All training in this project uses **MLX autograd on GPU**. The ANE code remains in the repo for a potential future hybrid inference path (see Section 8.2 of the paper), where ANE could accelerate LoRA forward passes during multi-agent inference while the GPU handles the base model.
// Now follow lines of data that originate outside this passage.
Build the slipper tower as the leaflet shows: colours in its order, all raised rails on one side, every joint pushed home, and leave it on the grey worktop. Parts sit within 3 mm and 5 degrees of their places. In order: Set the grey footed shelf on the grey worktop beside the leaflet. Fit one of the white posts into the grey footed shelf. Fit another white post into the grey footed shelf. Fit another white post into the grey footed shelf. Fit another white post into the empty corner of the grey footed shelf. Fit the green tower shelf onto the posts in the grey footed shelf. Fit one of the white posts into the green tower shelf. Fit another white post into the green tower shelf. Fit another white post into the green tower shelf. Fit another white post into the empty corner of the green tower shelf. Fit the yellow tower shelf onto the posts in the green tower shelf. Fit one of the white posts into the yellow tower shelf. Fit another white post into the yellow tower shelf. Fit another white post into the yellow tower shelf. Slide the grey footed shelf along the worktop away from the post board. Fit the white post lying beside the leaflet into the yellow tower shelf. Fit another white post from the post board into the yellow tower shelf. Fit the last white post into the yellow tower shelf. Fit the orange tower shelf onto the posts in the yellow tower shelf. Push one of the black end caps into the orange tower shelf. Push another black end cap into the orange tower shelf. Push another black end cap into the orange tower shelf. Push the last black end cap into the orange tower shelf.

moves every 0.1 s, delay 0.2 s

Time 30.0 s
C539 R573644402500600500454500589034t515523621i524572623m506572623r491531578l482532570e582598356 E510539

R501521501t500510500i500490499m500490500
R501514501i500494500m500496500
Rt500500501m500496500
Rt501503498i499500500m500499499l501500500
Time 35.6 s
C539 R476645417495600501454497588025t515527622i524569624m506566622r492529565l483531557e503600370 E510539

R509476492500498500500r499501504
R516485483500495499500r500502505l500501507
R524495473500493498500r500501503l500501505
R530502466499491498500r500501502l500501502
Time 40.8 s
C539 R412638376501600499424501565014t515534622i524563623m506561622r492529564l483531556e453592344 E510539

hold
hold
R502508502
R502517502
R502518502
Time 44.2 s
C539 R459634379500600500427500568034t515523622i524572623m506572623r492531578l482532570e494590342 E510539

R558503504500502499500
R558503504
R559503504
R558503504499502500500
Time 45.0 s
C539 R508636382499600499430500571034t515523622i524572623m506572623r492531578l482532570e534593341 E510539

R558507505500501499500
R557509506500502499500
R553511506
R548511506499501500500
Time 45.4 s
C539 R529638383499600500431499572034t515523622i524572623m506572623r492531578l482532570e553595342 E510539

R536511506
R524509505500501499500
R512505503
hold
This path is speculative and has not been benchmarked.
If you're interested in ANE internals, the bridge is based on [maderix/ANE](https://github.com/maderix/ANE) (MIT License) and requires macOS 15+ on Apple Silicon. Build with `cd src/bridge && make`. But this is **not required** to run any of the experiments or use the training system.
## Citation
```bibtex
@article{elbaz2026jitlora,
title={JIT LoRA: Real-Time Conversational Knowledge Injection on Apple Silicon via MLX},
author={Elbaz, E.},
year={2026},
url={https://github.com/eelbaz/jit-lora}
}
```
## License
MIT License. See [LICENSE](LICENSE) for details.